Uitspraak
1.Procesverloop in cassatie
2.Beoordeling van het eerste cassatiemiddel
3.Beoordeling van het tweede cassatiemiddel
3.Beslissing
6 oktober 2020.
Hoge Raad
In deze zaak heeft de Hoge Raad op 6 oktober 2020 uitspraak gedaan in een cassatieprocedure tegen een beslissing van het gerechtshof Arnhem-Leeuwarden. Het beroep in cassatie was ingesteld door de betrokkene, die werd bijgestaan door advocaten R.J. Baumgardt, P. van Dongen en S. van den Akker. De zaak betreft een vordering tot ontneming van wederrechtelijk verkregen voordeel, waarbij de Hoge Raad zich heeft gebogen over de vraag of het hof zich voldoende rekenschap heeft gegeven van de financiële huishouding van de betrokkene en zijn partner. De Hoge Raad oordeelde dat de klachten over de uitspraak van het hof niet konden leiden tot vernietiging van die uitspraak, en dat het niet nodig was om te motiveren waarom dit oordeel was genomen.

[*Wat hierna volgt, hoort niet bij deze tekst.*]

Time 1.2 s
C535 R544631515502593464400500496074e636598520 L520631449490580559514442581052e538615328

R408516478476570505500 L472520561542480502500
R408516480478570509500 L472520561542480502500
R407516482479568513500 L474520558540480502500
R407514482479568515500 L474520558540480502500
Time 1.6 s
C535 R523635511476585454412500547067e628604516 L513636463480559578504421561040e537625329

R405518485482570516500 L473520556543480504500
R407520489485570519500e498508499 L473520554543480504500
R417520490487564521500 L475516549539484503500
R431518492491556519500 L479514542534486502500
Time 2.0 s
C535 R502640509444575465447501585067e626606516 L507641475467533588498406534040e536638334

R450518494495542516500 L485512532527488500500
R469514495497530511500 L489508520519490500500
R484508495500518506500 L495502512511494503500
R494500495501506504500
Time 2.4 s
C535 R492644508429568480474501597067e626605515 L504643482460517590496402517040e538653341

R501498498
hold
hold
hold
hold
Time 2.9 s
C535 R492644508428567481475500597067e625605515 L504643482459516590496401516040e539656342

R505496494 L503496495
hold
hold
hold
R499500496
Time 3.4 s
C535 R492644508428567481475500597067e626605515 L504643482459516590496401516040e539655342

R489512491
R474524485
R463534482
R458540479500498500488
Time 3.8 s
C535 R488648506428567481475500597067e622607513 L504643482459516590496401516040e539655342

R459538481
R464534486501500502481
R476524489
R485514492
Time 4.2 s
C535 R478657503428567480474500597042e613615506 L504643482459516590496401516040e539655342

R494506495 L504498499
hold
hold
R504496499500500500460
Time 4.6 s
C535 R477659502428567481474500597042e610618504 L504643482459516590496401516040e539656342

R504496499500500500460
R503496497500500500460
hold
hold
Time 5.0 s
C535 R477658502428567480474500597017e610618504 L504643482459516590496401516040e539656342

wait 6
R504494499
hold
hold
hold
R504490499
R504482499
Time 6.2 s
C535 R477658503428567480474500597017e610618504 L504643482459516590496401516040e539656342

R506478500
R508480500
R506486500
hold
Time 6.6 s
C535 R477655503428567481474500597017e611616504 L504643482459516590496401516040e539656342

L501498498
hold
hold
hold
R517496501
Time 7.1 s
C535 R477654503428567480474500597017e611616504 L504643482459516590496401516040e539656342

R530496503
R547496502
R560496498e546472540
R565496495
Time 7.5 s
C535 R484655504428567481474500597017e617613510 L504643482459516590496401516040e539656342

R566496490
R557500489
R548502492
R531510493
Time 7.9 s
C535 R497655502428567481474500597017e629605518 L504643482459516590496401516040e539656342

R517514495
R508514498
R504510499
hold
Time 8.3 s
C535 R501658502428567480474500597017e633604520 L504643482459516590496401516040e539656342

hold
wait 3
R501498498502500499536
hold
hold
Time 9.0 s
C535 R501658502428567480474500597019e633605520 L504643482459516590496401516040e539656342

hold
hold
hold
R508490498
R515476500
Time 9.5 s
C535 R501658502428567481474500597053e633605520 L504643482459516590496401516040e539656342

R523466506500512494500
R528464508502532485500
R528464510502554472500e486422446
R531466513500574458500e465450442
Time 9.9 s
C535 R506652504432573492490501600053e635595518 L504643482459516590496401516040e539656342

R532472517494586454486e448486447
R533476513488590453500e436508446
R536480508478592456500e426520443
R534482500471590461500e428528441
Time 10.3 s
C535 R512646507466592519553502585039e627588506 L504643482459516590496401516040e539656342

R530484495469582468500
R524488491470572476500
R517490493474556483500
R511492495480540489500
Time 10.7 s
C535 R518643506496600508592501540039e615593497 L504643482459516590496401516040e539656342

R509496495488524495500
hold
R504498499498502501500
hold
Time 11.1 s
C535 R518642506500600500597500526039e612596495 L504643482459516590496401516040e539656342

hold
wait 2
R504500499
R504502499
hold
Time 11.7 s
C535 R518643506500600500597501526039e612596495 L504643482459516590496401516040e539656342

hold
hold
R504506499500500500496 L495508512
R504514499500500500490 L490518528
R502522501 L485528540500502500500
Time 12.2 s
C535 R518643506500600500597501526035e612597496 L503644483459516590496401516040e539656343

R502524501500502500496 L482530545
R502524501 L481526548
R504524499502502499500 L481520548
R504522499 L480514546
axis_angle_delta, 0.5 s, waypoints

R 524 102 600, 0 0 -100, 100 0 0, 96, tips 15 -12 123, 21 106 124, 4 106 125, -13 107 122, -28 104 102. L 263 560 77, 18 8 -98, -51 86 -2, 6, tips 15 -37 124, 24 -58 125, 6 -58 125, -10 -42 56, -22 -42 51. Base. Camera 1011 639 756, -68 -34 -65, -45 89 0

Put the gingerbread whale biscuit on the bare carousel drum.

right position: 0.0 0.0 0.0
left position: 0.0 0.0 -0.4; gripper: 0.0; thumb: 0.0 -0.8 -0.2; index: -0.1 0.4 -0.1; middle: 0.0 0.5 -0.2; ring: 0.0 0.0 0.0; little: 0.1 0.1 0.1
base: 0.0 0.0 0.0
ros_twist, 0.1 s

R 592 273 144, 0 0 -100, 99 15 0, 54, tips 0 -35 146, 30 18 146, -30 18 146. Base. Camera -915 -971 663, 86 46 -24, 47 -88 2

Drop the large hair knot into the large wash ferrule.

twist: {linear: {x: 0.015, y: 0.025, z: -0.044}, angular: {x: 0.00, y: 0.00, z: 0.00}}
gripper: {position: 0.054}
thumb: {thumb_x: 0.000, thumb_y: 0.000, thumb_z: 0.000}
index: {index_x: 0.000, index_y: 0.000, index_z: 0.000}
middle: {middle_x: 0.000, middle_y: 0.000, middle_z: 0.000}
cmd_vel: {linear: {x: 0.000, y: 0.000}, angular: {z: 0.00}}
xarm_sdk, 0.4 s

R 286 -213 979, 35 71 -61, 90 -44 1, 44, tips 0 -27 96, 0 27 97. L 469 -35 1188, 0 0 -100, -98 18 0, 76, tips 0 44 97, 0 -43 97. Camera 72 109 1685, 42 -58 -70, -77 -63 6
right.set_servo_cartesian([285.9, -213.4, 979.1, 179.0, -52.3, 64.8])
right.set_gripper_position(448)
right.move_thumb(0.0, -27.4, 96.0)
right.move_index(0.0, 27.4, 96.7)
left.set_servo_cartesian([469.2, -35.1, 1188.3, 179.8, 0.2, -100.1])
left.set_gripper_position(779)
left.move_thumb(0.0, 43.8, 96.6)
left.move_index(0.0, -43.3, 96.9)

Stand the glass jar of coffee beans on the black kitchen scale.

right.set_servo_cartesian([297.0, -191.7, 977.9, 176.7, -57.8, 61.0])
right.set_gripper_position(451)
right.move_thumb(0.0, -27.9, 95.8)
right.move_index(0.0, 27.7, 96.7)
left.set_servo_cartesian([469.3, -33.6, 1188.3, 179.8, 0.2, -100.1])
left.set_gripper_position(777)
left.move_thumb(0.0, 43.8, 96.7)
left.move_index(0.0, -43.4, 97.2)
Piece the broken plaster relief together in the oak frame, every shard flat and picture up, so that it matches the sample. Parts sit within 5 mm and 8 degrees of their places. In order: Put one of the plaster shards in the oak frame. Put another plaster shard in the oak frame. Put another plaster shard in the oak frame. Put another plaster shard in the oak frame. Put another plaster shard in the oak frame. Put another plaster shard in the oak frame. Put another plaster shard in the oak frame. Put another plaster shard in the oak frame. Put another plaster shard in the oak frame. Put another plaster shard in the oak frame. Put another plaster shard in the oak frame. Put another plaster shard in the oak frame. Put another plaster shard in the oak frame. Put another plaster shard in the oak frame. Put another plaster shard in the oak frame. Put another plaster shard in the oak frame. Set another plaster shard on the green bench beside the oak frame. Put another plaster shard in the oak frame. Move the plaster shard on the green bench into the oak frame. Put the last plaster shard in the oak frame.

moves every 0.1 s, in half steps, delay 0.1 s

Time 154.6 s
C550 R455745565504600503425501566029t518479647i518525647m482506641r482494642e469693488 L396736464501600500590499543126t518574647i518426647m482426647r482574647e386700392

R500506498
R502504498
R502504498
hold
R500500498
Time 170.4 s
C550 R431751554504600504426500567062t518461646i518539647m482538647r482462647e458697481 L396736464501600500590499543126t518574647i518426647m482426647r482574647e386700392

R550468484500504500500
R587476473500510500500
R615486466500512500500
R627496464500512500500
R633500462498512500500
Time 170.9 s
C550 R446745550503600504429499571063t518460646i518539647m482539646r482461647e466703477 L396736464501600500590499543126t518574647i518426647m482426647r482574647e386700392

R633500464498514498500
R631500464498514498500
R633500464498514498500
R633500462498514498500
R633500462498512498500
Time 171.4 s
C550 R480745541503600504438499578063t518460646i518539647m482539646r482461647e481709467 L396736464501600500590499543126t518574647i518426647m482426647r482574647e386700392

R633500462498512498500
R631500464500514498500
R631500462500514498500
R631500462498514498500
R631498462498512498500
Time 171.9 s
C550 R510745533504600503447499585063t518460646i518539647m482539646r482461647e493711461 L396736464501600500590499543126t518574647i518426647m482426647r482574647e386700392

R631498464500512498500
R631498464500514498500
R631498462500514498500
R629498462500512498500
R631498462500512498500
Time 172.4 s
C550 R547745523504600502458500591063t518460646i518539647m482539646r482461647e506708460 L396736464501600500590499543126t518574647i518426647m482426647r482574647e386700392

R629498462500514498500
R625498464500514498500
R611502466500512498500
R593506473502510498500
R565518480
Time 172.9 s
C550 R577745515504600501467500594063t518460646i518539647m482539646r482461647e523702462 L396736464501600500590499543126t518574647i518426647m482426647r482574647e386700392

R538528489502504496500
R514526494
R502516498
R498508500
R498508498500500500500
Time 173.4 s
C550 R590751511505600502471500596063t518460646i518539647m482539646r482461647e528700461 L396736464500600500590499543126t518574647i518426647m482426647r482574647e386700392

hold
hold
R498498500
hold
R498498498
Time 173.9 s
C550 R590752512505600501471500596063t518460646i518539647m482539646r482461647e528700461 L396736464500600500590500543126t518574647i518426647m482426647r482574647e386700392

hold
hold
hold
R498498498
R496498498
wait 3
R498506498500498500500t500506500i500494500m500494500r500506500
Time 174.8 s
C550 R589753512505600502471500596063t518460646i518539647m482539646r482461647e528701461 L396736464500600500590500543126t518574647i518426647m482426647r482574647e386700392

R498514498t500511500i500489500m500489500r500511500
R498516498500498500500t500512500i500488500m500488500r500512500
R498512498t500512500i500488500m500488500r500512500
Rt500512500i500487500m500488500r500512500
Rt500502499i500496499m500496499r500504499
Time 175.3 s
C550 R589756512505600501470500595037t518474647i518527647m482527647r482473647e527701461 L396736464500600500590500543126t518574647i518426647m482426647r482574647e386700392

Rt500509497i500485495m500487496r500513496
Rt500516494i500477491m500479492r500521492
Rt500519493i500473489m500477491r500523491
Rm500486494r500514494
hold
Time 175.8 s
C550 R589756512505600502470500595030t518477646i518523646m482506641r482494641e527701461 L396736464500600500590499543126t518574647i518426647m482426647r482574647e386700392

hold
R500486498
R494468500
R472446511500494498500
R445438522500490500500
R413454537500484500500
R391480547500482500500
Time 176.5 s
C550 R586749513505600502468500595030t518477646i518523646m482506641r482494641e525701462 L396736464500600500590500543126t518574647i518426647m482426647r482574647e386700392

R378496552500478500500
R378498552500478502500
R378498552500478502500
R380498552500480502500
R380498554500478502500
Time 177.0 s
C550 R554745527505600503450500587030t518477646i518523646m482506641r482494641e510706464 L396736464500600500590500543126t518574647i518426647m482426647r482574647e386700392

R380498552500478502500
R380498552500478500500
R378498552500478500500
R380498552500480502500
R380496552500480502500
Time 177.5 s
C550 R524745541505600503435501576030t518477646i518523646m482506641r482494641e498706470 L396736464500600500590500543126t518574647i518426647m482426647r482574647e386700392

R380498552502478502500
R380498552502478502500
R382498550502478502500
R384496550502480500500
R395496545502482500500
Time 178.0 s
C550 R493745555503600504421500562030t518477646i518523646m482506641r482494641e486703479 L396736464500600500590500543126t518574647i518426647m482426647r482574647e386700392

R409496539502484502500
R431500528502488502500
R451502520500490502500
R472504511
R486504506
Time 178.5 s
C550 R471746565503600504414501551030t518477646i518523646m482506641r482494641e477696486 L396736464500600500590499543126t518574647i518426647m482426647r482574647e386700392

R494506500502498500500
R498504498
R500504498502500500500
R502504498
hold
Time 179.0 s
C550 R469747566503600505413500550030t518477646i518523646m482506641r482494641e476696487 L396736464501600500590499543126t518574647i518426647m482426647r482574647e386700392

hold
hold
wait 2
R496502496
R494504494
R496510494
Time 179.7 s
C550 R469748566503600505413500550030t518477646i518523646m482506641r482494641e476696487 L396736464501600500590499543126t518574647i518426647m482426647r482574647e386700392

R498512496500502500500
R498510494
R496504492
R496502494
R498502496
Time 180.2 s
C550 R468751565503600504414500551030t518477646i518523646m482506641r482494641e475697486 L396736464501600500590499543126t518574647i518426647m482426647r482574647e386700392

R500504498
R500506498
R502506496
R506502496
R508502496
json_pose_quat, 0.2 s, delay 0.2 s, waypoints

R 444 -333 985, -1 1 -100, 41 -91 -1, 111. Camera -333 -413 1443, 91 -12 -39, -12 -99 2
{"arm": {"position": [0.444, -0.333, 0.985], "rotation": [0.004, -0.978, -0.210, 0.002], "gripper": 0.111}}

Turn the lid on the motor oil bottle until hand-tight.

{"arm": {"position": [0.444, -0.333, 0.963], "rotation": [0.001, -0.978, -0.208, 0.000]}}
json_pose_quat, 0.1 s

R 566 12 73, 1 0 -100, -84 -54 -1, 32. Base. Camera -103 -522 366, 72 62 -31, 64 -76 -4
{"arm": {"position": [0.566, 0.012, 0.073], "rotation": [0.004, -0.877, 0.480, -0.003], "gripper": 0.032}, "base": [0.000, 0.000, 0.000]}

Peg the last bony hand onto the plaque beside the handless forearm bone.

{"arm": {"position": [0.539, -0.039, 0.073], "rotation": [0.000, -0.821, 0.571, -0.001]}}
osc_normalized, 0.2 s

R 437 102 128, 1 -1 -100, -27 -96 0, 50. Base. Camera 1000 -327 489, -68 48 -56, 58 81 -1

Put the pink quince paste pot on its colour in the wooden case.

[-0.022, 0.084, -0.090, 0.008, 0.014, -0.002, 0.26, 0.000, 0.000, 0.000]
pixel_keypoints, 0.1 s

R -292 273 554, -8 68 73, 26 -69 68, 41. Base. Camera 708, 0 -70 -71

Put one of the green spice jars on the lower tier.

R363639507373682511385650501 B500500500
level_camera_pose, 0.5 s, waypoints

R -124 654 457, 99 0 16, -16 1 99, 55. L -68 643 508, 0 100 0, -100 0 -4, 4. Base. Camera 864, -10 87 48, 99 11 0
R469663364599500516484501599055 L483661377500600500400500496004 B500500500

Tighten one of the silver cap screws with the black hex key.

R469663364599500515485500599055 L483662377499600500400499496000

Daarnaast werd er een tweede cassatiemiddel behandeld dat betrekking had op de overschrijding van de redelijke termijn in de cassatiefase, zoals bedoeld in artikel 6 lid 1 van het Europees Verdrag tot bescherming van de rechten van de mens. De Hoge Raad oordeelde dat dit cassatiemiddel gegrond was, maar dat dit niet tot cassatie hoefde te leiden. De overschrijding van de redelijke termijn zou worden gecompenseerd in de samenhangende strafzaak, die onder nummer 18/04919 aanhangig was. De Hoge Raad besloot uiteindelijk het beroep te verwerpen, zonder rechtsgevolgen te verbinden aan de vaststelling dat de redelijke termijn was overschreden.
Dit arrest is gewezen door de vice-president J. de Hullu als voorzitter, en de raadsheren A.L.J. van Strien en M.J. Borgers, in aanwezigheid van de waarnemend griffier E. Schnetz, en werd uitgesproken ter openbare terechtzitting.